Results: The authors compared TTT-E2E to a transformer with conventional attention as well as highly efficient architectures such as Mamba 2 (a recurrent neural network-style model) and Gated DeltaNet (which uses a custom form of linear attention). Its accuracy slightly exceeded that of the transformer over long contexts — except on Needle-in-a-Haystack, which involves recovering a short target string from a long context — and it generated output tokens as rapidly as the more-efficient architectures as context grew. Its exceptional inference speed came at the cost of slower and more complex training.

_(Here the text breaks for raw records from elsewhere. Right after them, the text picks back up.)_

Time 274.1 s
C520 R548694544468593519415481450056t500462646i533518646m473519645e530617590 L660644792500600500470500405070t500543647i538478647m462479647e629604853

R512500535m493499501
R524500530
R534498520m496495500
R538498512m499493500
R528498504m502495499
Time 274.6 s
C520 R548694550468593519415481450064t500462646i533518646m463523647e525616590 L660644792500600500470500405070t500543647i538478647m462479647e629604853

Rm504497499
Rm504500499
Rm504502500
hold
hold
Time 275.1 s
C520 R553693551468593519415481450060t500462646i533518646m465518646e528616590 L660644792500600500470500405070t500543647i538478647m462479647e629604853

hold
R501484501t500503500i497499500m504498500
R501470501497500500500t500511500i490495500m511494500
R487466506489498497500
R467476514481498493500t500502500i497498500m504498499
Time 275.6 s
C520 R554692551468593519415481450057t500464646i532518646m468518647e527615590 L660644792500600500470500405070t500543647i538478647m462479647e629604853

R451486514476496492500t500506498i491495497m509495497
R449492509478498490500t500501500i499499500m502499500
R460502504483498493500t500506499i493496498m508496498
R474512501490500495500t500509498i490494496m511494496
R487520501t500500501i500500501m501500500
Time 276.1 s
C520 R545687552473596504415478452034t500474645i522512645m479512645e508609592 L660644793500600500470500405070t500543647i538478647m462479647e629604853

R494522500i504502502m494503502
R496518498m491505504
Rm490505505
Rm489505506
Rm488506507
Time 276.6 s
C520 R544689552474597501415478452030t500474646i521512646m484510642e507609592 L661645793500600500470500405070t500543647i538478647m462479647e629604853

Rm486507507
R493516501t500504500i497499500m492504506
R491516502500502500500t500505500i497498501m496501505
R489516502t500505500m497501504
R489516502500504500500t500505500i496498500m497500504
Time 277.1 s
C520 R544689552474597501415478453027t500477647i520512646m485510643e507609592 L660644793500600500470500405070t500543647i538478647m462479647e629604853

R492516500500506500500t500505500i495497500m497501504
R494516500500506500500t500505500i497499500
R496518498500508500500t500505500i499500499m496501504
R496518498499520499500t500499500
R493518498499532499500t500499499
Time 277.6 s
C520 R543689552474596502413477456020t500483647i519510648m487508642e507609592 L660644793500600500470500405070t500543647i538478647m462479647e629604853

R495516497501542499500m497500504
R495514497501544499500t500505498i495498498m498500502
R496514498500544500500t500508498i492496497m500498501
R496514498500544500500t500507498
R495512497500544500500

  • TTT-E2E demonstrated very slightly higher performance than a vanilla transformer from short to long contexts, judging by next-token prediction loss. The vanilla transformer had an average loss of 0.015 higher across context lengths from 8,000 to 128,000 tokens. Mamba 2’s and Gated DeltaNet’s losses were still 0.03 higher. TTT-E2E matched those models on Needle-in-a-Haystack (NIAH) when processing shorter contexts, but its performance dropped dramatically after 8,000 tokens. For example, at 128,000 tokens, TTT-E2E (6 percent) fell below Mamba 2 (7 percent) and Gated DeltaNet (7 percent), and far below the vanilla transformer (99 percent).
  • TTT-E2E processed long contexts faster than the vanilla transformer, roughly on par with Mamba 2 and Gated DeltaNet. Running on an H100 GPU, TTT-E2E’s time to generate its first token increased linearly by 25 milliseconds per 1,000 tokens as the context increased from 8,000 to 128,000 tokens. The vanilla transformer’s time to first token increased from 12 to 70 milliseconds per 1,000 tokens from 8,000 to 128,000 tokens.
  • TTT-E2E’s training latency, or the time it took to process and execute model updates per 1,000 training tokens, exceeded that of Mamba 2 and Gated DeltaNet. TTT-E2E’s training latency rose from about 0.25 seconds given 8,000 training tokens to around 0.33 seconds given 128,000 training tokens. In contrast, Mamba 2 and Gated DeltaNet remained roughly constant at about 0.06 seconds. Given 8,000 training tokens, the vanilla transformer (0.08 seconds) trained four times faster. At 128,000 tokens that relationship flipped: vanilla transformer (0.39 seconds) trained about 1.2 times slower.

Why it matters: Learning at inference offers an approach to processing long contexts that’s simpler than designing custom attention mechanisms or recurrent architectures. This work reframes the problem as a trade-off between training and inference: Processing at inference is less expensive and more consistent per token, but training is slower.

We’re thinking: This model took it to heart when we said: Keep learning!